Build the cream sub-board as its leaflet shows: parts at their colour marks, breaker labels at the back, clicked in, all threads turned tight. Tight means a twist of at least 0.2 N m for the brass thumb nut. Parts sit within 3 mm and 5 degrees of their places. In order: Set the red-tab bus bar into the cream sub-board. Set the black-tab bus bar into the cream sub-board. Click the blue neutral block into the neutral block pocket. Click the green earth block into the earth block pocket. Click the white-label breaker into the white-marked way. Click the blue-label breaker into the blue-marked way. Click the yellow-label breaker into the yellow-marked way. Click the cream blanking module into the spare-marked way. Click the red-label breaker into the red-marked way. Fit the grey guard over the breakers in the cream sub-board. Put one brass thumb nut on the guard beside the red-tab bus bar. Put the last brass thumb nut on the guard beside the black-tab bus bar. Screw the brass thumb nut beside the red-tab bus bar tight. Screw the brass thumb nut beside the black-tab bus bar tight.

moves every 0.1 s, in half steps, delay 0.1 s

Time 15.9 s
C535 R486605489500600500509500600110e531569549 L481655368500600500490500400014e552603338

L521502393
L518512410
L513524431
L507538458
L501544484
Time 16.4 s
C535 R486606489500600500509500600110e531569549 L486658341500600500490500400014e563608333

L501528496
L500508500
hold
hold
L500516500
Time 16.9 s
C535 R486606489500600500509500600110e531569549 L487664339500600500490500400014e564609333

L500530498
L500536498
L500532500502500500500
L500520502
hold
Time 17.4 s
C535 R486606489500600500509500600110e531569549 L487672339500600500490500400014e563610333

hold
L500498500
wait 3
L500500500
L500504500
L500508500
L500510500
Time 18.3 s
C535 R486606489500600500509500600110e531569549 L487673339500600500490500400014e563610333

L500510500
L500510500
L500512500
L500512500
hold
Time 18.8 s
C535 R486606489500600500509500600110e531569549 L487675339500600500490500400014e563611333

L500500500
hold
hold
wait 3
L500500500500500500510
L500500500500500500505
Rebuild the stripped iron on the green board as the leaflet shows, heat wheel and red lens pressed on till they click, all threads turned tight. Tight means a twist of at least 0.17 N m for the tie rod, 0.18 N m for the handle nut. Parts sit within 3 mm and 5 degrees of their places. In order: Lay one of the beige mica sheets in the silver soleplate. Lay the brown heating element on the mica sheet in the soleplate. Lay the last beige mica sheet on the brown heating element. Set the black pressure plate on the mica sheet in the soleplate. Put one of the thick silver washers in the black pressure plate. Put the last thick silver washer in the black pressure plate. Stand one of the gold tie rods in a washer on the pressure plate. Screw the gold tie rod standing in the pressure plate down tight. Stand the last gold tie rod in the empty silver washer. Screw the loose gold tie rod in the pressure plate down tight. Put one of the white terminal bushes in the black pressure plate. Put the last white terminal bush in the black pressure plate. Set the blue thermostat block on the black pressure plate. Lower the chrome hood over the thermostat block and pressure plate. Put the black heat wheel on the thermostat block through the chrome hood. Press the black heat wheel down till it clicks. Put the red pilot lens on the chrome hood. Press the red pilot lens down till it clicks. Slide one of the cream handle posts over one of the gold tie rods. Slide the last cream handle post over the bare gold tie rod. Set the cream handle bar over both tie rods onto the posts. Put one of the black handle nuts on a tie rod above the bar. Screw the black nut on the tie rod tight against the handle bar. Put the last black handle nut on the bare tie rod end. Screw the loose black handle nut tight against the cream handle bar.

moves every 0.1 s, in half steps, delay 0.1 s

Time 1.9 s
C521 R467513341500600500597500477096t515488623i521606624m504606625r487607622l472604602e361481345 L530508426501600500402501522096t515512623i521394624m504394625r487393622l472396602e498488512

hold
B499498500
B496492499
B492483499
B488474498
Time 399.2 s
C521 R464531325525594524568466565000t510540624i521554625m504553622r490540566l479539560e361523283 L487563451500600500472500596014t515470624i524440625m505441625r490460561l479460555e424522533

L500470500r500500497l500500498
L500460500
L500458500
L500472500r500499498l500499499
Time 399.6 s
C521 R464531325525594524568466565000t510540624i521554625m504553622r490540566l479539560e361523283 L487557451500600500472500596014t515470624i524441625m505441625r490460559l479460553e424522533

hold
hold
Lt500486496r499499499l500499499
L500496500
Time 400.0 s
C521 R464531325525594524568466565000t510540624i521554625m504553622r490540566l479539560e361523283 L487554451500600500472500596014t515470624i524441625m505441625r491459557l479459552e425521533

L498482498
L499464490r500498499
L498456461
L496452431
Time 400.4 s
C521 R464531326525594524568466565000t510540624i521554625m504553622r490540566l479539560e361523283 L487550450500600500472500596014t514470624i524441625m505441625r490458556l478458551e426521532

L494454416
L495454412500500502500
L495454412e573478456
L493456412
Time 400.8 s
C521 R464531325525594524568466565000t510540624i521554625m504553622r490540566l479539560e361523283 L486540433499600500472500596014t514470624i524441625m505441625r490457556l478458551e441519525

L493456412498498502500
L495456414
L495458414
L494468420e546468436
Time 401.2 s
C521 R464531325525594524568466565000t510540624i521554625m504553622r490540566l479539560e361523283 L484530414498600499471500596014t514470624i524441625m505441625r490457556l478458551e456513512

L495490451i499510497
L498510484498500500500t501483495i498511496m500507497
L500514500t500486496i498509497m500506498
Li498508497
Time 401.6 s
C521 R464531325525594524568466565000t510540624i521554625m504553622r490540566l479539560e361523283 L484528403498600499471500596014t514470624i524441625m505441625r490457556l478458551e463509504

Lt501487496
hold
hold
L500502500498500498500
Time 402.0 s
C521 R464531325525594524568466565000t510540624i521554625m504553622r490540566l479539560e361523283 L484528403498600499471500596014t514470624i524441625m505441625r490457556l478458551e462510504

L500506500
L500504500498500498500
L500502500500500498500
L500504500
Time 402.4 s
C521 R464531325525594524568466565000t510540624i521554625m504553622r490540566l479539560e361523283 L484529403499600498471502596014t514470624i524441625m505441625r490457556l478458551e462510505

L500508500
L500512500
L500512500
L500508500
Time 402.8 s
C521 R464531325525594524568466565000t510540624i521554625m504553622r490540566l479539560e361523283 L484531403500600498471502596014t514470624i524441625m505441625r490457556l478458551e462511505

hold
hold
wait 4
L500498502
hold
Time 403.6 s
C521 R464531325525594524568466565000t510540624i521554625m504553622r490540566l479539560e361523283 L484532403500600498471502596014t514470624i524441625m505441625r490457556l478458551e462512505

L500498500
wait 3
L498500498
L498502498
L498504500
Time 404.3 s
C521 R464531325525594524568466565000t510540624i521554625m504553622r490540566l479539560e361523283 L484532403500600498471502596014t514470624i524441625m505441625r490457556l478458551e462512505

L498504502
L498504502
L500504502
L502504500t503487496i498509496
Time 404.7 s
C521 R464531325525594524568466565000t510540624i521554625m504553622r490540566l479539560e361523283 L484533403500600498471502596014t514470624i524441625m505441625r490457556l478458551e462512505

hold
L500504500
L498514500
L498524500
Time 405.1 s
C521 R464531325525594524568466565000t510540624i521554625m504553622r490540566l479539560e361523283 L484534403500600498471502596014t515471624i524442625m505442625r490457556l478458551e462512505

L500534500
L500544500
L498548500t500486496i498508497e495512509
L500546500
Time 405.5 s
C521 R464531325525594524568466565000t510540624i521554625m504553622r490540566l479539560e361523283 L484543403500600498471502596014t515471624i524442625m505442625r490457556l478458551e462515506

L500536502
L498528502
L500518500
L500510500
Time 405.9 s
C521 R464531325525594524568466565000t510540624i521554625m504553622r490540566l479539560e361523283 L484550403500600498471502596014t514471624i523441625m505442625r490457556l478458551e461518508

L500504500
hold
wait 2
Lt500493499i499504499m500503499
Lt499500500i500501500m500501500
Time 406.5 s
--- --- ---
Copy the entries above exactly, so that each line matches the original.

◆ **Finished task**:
Build the cream sub-board as its leaflet shows: parts at their colour marks, breaker labels at the back, clicked in, all threads turned tight. Tight means a twist of at least 0.2 N m for the brass thumb nut. Parts sit within 3 mm and 5 degrees of their places. In order: Set the red-tab bus bar into the cream sub-board. Set the black-tab bus bar into the cream sub-board. Click the blue neutral block into the neutral block pocket. Click the green earth block into the earth block pocket. Click the white-label breaker into the white-marked way. Click the blue-label breaker into the blue-marked way. Click the yellow-label breaker into the yellow-marked way. Click the cream blanking module into the spare-marked way. Click the red-label breaker into the red-marked way. Fit the grey guard over the breakers in the cream sub-board. Put one brass thumb nut on the guard beside the red-tab bus bar. Put the last brass thumb nut on the guard beside the black-tab bus bar. Screw the brass thumb nut beside the red-tab bus bar tight. Screw the brass thumb nut beside the black-tab bus bar tight.

moves every 0.1 s, in half steps, delay 0.1 s

Time 15.9 s
C535 R486605489500600500509500600110e531569549 L481655368500600500490500400014e552603338

L521502393
L518512410
L513524431
L507538458
L501544484
Time 16.4 s
C535 R486606489500600500509500600110e531569549 L486658341500600500490500400014e563608333

L501528496
L500508500
hold
hold
L500516500
Time 16.9 s
C535 R486606489500600500509500600110e531569549 L487664339500600500490500400014e564609333

L500530498
L500536498
L500532500502500500500
L500520502
hold
Time 17.4 s
C535 R486606489500600500509500600110e531569549 L487672339500600500490500400014e563610333

hold
L500498500
wait 3
L500500500
L500504500
L500508500
L500510500
Time 18.3 s
C535 R486606489500600500509500600110e531569549 L487673339500600500490500400014e563610333

L500510500
L500510500
L500512500
L500512500
hold
Time 18.8 s
C535 R486606489500600500509500600110e531569549 L487675339500600500490500400014e563611333

L500500500
hold
hold
wait 3
L500500500500500500510
L500500500500500500505
Rebuild the stripped iron on the green board as the leaflet shows, heat wheel and red lens pressed on till they click, all threads turned tight. Tight means a twist of at least 0.17 N m for the tie rod, 0.18 N m for the handle nut. Parts sit within 3 mm and 5 degrees of their places. In order: Lay one of the beige mica sheets in the silver soleplate. Lay the brown heating element on the mica sheet in the soleplate. Lay the last beige mica sheet on the brown heating element. Set the black pressure plate on the mica sheet in the soleplate. Put one of the thick silver washers in the black pressure plate. Put the last thick silver washer in the black pressure plate. Stand one of the gold tie rods in a washer on the pressure plate. Screw the gold tie rod standing in the pressure plate down tight. Stand the last gold tie rod in the empty silver washer. Screw the loose gold tie rod in the pressure plate down tight. Put one of the white terminal bushes in the black pressure plate. Put the last white terminal bush in the black pressure plate. Set the blue thermostat block on the black pressure plate. Lower the chrome hood over the thermostat block and pressure plate. Put the black heat wheel on the thermostat block through the chrome hood. Press the black heat wheel down till it clicks. Put the red pilot lens on the chrome hood. Press the red pilot lens down till it clicks. Slide one of the cream handle posts over one of the gold tie rods. Slide the last cream handle post over the bare gold tie rod. Set the cream handle bar over both tie rods onto the posts. Put one of the black handle nuts on a tie rod above the bar. Screw the black nut on the tie rod tight against the handle bar. Put the last black handle nut on the bare tie rod end. Screw the loose black handle nut tight against the cream handle bar.

moves every 0.1 s, in half steps, delay 0.1 s

Time 1.9 s
C521 R467513341500600500597500477096t515488623i521606624m504606625r487607622l472604602e361481345 L530508426501600500402501522096t515512623i521394624m504394625r487393622l472396602e498488512

hold
B499498500
B496492499
B492483499
B488474498
Time 399.2 s
C521 R464531325525594524568466565000t510540624i521554625m504553622r490540566l479539560e361523283 L487563451500600500472500596014t515470624i524440625m505441625r490460561l479460555e424522533

L500470500r500500497l500500498
L500460500
L500458500
L500472500r500499498l500499499
Time 399.6 s
C521 R464531325525594524568466565000t510540624i521554625m504553622r490540566l479539560e361523283 L487557451500600500472500596014t515470624i524441625m505441625r490460559l479460553e424522533

hold
hold
Lt500486496r499499499l500499499
L500496500
Time 400.0 s
C521 R464531325525594524568466565000t510540624i521554625m504553622r490540566l479539560e361523283 L487554451500600500472500596014t515470624i524441625m505441625r491459557l479459552e425521533

L498482498
L499464490r500498499
L498456461
L496452431
Time 400.4 s
C521 R464531326525594524568466565000t510540624i521554625m504553622r490540566l479539560e361523283 L487550450500600500472500596014t514470624i524441625m505441625r490458556l478458551e426521532

L494454416
L495454412500500502500
L495454412e573478456
L493456412
Time 400.8 s
C521 R464531325525594524568466565000t510540624i521554625m504553622r490540566l479539560e361523283 L486540433499600500472500596014t514470624i524441625m505441625r490457556l478458551e441519525

L493456412498498502500
L495456414
L495458414
L494468420e546468436
Time 401.2 s
C521 R464531325525594524568466565000t510540624i521554625m504553622r490540566l479539560e361523283 L484530414498600499471500596014t514470624i524441625m505441625r490457556l478458551e456513512

L495490451i499510497
L498510484498500500500t501483495i498511496m500507497
L500514500t500486496i498509497m500506498
Li498508497
Time 401.6 s
C521 R464531325525594524568466565000t510540624i521554625m504553622r490540566l479539560e361523283 L484528403498600499471500596014t514470624i524441625m505441625r490457556l478458551e463509504

Lt501487496
hold
hold
L500502500498500498500
Time 402.0 s
C521 R464531325525594524568466565000t510540624i521554625m504553622r490540566l479539560e361523283 L484528403498600499471500596014t514470624i524441625m505441625r490457556l478458551e462510504

L500506500
L500504500498500498500
L500502500500500498500
L500504500
Time 402.4 s
C521 R464531325525594524568466565000t510540624i521554625m504553622r490540566l479539560e361523283 L484529403499600498471502596014t514470624i524441625m505441625r490457556l478458551e462510505

L500508500
L500512500
L500512500
L500508500
Time 402.8 s
C521 R464531325525594524568466565000t510540624i521554625m504553622r490540566l479539560e361523283 L484531403500600498471502596014t514470624i524441625m505441625r490457556l478458551e462511505

hold
hold
wait 4
L500498502
hold
Time 403.6 s
C521 R464531325525594524568466565000t510540624i521554625m504553622r490540566l479539560e361523283 L484532403500600498471502596014t514470624i524441625m505441625r490457556l478458551e462512505

L500498500
wait 3
L498500498
L498502498
L498504500
Time 404.3 s
C521 R464531325525594524568466565000t510540624i521554625m504553622r490540566l479539560e361523283 L484532403500600498471502596014t514470624i524441625m505441625r490457556l478458551e462512505

L498504502
L498504502
L500504502
L502504500t503487496i498509496
Time 404.7 s
C521 R464531325525594524568466565000t510540624i521554625m504553622r490540566l479539560e361523283 L484533403500600498471502596014t514470624i524441625m505441625r490457556l478458551e462512505

hold
L500504500
L498514500
L498524500
Time 405.1 s
C521 R464531325525594524568466565000t510540624i521554625m504553622r490540566l479539560e361523283 L484534403500600498471502596014t515471624i524442625m505442625r490457556l478458551e462512505

L500534500
L500544500
L498548500t500486496i498508497e495512509
L500546500
Time 405.5 s
C521 R464531325525594524568466565000t510540624i521554625m504553622r490540566l479539560e361523283 L484543403500600498471502596014t515471624i524442625m505442625r490457556l478458551e462515506

L500536502
L498528502
L500518500
L500510500
Time 405.9 s
C521 R464531325525594524568466565000t510540624i521554625m504553622r490540566l479539560e361523283 L484550403500600498471502596014t514471624i523441625m505442625r490457556l478458551e461518508

L500504500
hold
wait 2
Lt500493499i499504499m500503499
Lt499500500i500501500m500501500
Time 406.5 s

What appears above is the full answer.